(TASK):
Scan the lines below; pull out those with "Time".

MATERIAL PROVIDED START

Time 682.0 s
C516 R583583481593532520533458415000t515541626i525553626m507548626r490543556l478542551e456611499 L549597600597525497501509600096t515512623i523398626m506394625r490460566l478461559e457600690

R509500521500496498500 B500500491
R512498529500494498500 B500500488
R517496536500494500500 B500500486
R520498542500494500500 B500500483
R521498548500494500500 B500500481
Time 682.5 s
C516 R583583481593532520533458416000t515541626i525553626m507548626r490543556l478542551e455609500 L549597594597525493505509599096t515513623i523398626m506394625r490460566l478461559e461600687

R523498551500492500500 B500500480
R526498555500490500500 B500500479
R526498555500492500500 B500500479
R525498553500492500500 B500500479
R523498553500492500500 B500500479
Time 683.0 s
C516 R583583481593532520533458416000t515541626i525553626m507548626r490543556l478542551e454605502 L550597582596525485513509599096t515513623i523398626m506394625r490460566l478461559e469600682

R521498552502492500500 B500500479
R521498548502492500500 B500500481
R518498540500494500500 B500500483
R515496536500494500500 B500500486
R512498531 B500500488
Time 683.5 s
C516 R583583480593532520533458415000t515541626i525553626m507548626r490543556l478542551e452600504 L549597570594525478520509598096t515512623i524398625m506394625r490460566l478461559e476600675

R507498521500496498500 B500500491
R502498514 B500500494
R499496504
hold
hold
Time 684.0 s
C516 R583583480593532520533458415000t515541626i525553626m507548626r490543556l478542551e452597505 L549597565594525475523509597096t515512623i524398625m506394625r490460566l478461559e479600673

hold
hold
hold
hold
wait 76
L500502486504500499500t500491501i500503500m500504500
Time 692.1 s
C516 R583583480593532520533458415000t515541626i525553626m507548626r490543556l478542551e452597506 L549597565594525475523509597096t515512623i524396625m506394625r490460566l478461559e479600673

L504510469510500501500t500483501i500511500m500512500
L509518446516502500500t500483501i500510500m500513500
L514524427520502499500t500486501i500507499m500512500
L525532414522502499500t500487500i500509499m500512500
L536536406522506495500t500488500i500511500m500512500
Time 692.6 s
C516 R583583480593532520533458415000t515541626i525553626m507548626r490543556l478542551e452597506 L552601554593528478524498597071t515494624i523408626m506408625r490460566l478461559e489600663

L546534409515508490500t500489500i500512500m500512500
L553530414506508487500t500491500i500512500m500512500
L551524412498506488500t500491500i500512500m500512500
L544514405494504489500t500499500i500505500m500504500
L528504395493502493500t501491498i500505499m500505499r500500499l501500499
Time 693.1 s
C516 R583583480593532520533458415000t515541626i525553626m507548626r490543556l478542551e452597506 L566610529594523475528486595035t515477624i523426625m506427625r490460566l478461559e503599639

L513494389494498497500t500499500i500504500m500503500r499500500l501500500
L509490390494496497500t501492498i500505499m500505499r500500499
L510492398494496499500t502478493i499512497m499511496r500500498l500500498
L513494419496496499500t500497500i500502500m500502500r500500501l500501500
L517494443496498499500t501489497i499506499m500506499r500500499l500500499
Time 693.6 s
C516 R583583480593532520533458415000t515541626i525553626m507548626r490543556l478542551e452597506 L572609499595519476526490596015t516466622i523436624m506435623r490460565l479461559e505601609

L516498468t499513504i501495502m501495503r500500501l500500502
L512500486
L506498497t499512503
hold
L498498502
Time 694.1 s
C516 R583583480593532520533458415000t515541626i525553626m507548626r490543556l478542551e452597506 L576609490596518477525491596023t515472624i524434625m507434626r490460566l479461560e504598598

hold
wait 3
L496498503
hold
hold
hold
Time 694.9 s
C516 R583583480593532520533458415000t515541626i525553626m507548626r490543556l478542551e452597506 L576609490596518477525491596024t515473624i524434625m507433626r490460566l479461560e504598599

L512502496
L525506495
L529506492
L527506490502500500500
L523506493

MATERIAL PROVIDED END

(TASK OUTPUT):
Time 682.0 s
Time 682.5 s
Time 683.0 s
Time 683.5 s
Time 684.0 s
Time 692.1 s
Time 692.6 s
Time 693.1 s
Time 693.6 s
Time 694.1 s
Time 694.9 s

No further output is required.